According to the obtained results, the additive of PPP may partially inhibit the transformation of the ACP into the HAp. In this sense, the biopolymer macromolecules appear to be entrapped in the structure of the calcium phosphates. Both phenomena contribute to increasing the solubility of the hybrid material, due to which it may be utilized as a more soluble analogue of stoichiometric HAp.

While most studies in this field have focused on the physical–chemical properties of the powdered xerogel form of hybrid HAp/PPP materials due to their usability, we considered the bioactive gel form of such materials to be the most suitable for practical application (Figure 6). Calcium phosphate gels have great chemical and biological activity due to their high specific area; however, they lack structural integrity. Nonetheless, in terms of the treatment of defects of non-load-bearing bone [36], the key property of a biomaterial is resorbability, rather than mechanical properties.

One possible route for compensating for the flowability of the HAp-based gels is mixing it with an excess of PPP in the presence of Ca²⁺ ions [23], which results in the formation of an adhesive composite clot (Figure 6). Such composites are intended to fill small bone defects of any shape, and utilizing the hybrid mineral component may enhance the bioactivity of the material. Moreover, fibrin clots can hold autograft fragments of bone or cartilage. Therefore, introducing hybrid HAp/ACP/PPP gel into an adhesive composite would be beneficial for rhinoplasty.
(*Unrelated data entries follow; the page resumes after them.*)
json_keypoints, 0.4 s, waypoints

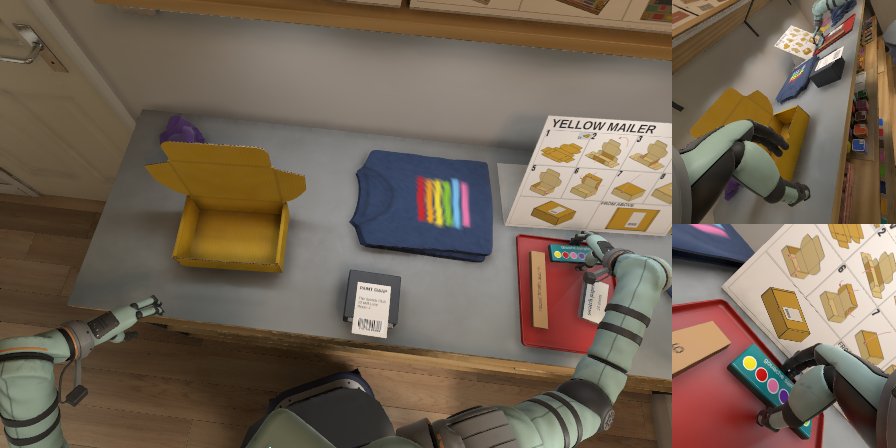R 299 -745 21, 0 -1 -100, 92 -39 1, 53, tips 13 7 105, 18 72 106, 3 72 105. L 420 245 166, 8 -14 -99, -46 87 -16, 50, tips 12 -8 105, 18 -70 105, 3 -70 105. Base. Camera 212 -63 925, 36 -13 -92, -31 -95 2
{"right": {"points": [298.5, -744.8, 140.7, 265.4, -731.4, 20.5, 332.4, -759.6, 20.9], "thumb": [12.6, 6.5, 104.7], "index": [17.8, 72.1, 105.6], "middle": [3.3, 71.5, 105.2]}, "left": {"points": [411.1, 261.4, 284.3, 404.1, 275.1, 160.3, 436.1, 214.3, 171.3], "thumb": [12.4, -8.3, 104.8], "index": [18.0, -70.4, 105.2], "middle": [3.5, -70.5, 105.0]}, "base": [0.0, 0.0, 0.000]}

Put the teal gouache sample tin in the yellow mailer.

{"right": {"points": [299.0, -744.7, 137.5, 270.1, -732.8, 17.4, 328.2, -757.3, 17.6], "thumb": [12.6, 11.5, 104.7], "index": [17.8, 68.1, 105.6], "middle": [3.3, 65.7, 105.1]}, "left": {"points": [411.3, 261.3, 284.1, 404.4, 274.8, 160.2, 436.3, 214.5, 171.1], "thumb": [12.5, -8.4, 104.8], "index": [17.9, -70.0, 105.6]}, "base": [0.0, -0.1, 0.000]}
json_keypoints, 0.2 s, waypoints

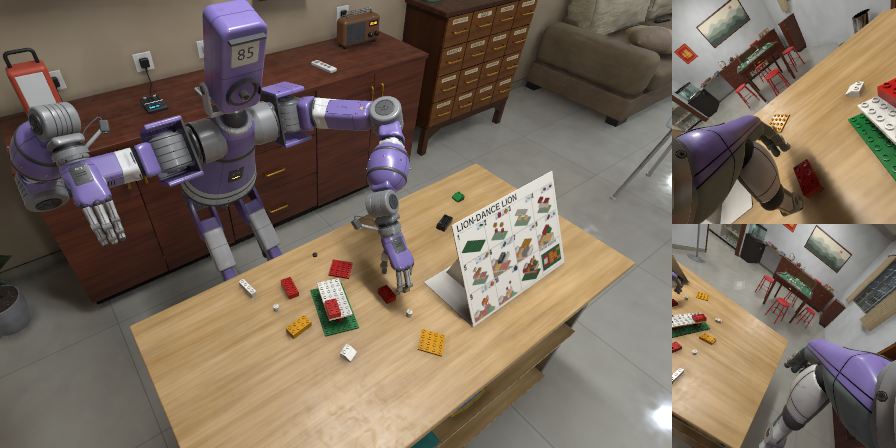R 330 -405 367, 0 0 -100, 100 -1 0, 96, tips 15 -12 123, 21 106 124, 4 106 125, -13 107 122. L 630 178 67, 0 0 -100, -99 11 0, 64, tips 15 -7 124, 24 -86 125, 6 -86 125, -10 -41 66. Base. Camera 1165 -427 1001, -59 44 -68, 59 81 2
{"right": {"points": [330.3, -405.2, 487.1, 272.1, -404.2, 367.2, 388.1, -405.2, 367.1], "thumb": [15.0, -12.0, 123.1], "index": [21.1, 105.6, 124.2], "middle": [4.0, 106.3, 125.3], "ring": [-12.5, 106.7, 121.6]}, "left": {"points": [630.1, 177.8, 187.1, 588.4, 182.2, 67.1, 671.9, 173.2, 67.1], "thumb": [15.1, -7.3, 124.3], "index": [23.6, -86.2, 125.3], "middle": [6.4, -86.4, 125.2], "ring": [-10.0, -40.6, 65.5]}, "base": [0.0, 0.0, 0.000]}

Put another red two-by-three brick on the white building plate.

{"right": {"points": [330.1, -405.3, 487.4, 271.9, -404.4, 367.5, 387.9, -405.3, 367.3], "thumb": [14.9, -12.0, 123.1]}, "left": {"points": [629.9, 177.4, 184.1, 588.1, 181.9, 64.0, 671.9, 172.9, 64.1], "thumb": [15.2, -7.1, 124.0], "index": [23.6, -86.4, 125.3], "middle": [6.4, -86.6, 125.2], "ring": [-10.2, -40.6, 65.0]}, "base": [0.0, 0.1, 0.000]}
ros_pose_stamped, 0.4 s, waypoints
Similar to our previous study [21], an additive of PPP was chosen as a biopolymer source in hybrid gels in order to eliminate the possible influence of platelets on HAp formation. Another possible source of blood biopolymers is a platelet-rich plasma (PRP), which is blood plasma enriched with platelets [37]. PRP is known to greatly enhance tissue regeneration, both individually and in compositions with HAp-based hybrid materials [38]. However, in terms of the present study, the highly alkaline conditions (pH 11) of the HAp-based hybrid gel precipitation may induce a hydrolytic disruption of blood cells [39], thereby abolishing the advantage of PRP over PPP. On the other hand, PRP may substitute PPP at the stage of the adhesive composite formation (Figure 6), increasing the healing potency of the material, while PPP remains applicable for resource-poor settings [40]. A comparison of adhesive composites based on hybrid gel and PPP or PRP is a promising direction for expanding the ideas presented in present study.

5. Conclusions

The formation of HAp in the presence of PPP was studied under conditions of co-precipitation at pH 11, a [Ca²⁺]/[PO₄³⁻] ratio of 1.67, and a PPP volume fraction of 6–24%. The effect of PPP on HAp formation partially inhibited the crystallization of ACP and the incorporation of CO₃²⁻ into the apatite structure, which increased the formation of ACP composites of HAp by up to 47% after 4 days of maturing. At the same time, increasing the introduced PPP content from 6 to 24% insignificantly affected the amount of stabilized ACP, whereas continuous maturation for 9 days led to the formation of monophasic HAp. Varying the PPP content in the range of 6–24% resulted in the formation of materials with rather predictable biopolymer contents of 18.6–22.5% and desired morphologies, ranging from typical apatitic conglomerates to hybrid apatite-biopolymer fibers. The co-precipitated hybrid materials based on HAp and PPP showed increased solubility in SBF solution, which is an important factor in terms of their applicability for repairing rhinoplastic defects.